While playing for Leeds City against Burnley on 27 October 1906, Wilson left the pitch during the second half after suffering chest pains. When two of his teammates sustained injuries at the same time, he returned to the field of play against medical advice. However, he was unable to complete the match and had already departed the pitch when Burnley inside forward Arthur Bell scored a late winner for the visitors. Wilson collapsed and had to be carried to the Leeds dressing room where he died despite efforts to resuscitate him. A subsequent post mortem found that Wilson, a heavy smoker, had died from a heart attack.

The board of Leeds City paid for Wilson's funeral, which took place at Seafield Cemetery in Leith. His coffin was carried from the Griffin Hotel to Leeds New Station by six Leeds players.

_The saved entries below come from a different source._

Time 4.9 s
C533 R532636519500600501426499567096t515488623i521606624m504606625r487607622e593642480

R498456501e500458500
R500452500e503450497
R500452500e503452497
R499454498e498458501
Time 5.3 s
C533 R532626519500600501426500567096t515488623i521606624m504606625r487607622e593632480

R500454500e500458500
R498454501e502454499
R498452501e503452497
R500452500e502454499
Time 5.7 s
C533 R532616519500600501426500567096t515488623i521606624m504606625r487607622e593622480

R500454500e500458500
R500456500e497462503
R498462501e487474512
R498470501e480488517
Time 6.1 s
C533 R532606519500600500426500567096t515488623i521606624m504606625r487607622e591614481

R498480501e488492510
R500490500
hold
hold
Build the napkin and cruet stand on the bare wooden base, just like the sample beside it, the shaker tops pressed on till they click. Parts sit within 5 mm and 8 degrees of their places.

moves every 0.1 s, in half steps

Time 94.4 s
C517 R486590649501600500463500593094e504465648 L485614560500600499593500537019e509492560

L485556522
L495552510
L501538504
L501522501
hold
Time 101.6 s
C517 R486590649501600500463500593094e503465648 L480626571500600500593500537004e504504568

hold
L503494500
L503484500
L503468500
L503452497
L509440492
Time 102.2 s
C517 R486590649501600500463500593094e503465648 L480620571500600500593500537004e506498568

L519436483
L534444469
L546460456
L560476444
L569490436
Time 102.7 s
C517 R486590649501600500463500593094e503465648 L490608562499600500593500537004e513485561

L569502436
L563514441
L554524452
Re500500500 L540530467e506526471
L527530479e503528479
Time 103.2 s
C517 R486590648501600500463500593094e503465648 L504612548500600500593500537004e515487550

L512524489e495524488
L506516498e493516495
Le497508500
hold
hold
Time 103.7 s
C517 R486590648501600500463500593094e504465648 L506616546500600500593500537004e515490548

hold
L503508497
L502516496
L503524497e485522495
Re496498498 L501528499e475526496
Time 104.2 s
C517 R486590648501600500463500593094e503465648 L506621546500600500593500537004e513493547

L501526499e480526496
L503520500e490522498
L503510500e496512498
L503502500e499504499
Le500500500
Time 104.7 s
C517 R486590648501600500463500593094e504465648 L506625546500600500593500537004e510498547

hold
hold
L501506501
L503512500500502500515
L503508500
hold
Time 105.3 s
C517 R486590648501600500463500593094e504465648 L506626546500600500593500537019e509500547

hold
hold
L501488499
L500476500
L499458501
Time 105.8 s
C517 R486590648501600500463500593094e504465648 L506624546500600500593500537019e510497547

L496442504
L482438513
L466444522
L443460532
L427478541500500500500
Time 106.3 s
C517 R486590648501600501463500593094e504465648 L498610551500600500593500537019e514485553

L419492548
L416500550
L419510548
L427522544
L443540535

Wilson's death provoked a debate in the press over violent play and professionalism on the football pitch.

==Personal life==

Wilson married Sarah Nimmo, a childhood neighbour from Leith, on 31 October 1904. Their first daughter Annie was born in 1905, and another daughter, Davidina Wood Wilson, was born posthumously in March 1907.

Following Soldier Wilson's death, a series of collections and benefits at Leeds, and across England and Scotland, raised a substantial sum for Sarah and Annie.